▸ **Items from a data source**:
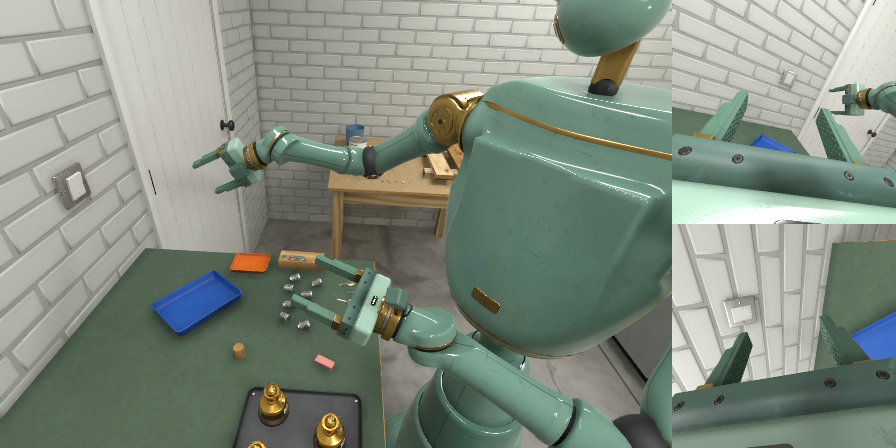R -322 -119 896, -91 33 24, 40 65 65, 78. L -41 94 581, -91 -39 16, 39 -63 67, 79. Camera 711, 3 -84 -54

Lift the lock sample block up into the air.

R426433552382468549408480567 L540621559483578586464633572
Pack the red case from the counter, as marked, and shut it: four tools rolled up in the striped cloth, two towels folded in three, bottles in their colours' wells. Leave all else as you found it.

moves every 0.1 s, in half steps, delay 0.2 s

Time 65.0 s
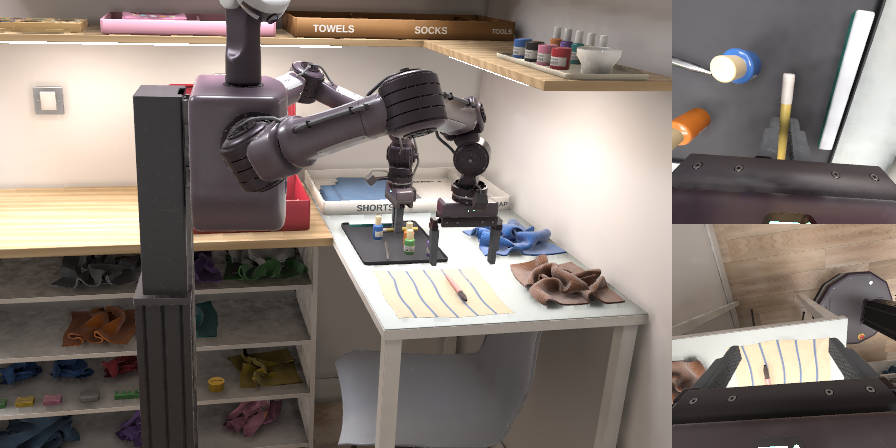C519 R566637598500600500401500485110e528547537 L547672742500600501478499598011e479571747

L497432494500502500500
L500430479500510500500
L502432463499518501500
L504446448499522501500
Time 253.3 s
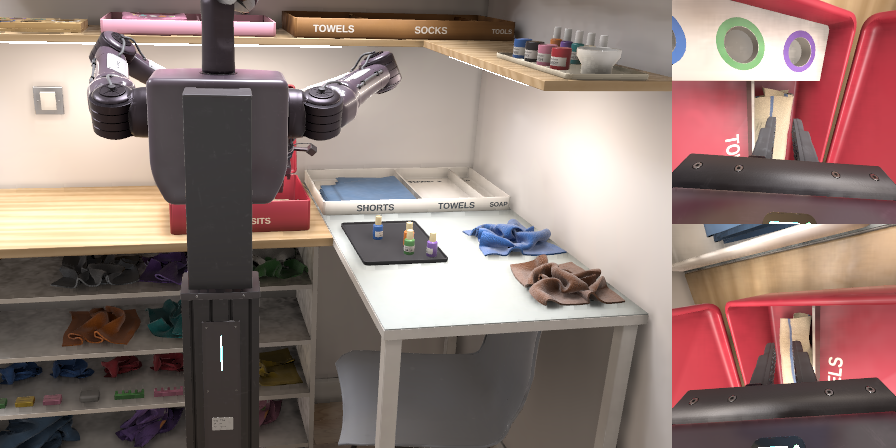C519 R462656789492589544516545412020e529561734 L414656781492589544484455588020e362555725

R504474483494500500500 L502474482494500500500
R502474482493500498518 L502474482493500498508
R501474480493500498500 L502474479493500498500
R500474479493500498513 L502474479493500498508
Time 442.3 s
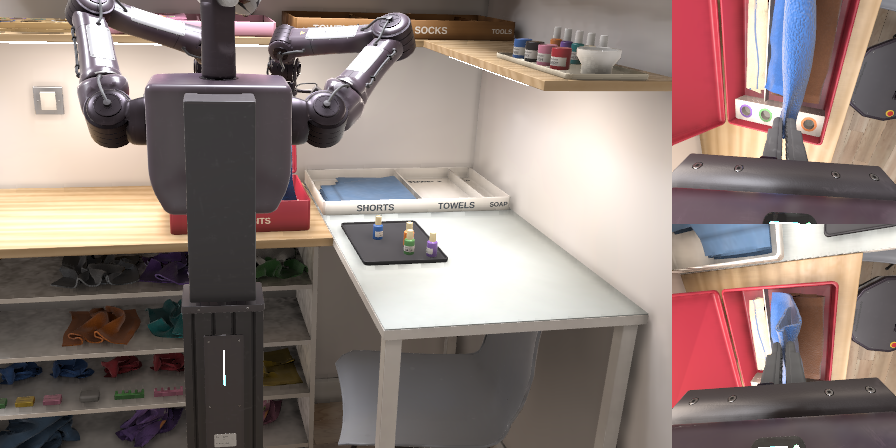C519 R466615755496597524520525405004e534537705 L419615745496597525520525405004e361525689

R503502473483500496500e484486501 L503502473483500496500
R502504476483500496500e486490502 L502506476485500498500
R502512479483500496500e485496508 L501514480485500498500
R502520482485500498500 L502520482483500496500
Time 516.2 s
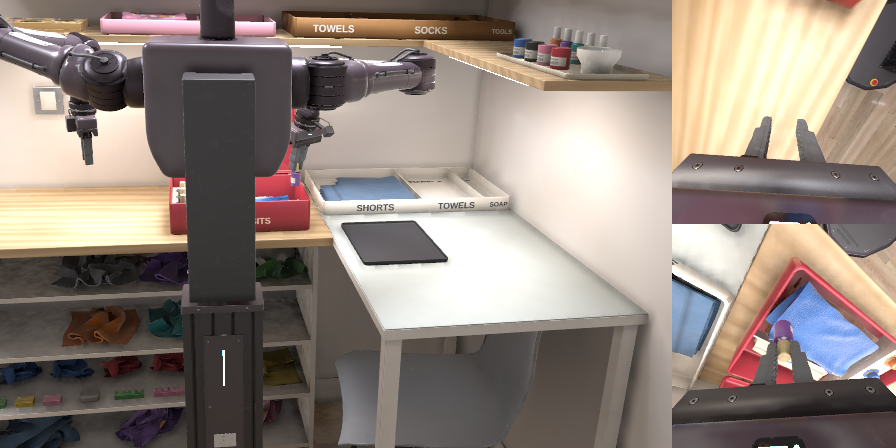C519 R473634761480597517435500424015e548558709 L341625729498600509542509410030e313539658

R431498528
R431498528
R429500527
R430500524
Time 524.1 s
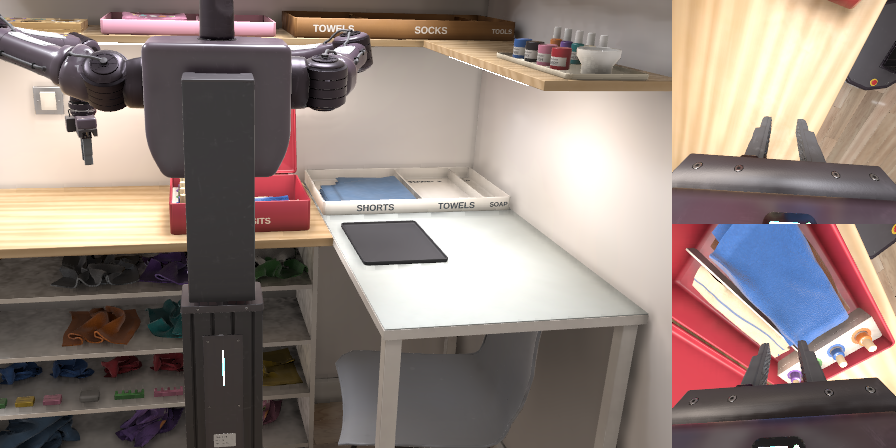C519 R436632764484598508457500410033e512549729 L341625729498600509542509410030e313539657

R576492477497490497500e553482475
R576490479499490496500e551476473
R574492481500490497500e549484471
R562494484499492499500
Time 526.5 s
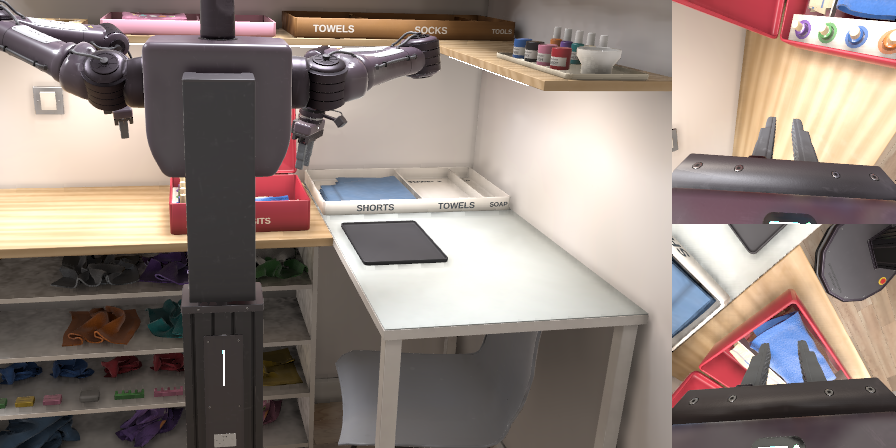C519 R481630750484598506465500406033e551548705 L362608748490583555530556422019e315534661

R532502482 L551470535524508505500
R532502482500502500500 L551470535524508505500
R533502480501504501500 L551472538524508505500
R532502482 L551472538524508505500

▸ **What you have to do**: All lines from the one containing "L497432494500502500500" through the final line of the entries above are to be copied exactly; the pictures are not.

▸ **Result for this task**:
L497432494500502500500
L500430479500510500500
L502432463499518501500
L504446448499522501500
Time 253.3 s
C519 R462656789492589544516545412020e529561734 L414656781492589544484455588020e362555725

R504474483494500500500 L502474482494500500500
R502474482493500498518 L502474482493500498508
R501474480493500498500 L502474479493500498500
R500474479493500498513 L502474479493500498508
Time 442.3 s
C519 R466615755496597524520525405004e534537705 L419615745496597525520525405004e361525689

R503502473483500496500e484486501 L503502473483500496500
R502504476483500496500e486490502 L502506476485500498500
R502512479483500496500e485496508 L501514480485500498500
R502520482485500498500 L502520482483500496500
Time 516.2 s
C519 R473634761480597517435500424015e548558709 L341625729498600509542509410030e313539658

R431498528
R431498528
R429500527
R430500524
Time 524.1 s
C519 R436632764484598508457500410033e512549729 L341625729498600509542509410030e313539657

R576492477497490497500e553482475
R576490479499490496500e551476473
R574492481500490497500e549484471
R562494484499492499500
Time 526.5 s
C519 R481630750484598506465500406033e551548705 L362608748490583555530556422019e315534661

R532502482 L551470535524508505500
R532502482500502500500 L551470535524508505500
R533502480501504501500 L551472538524508505500
R532502482 L551472538524508505500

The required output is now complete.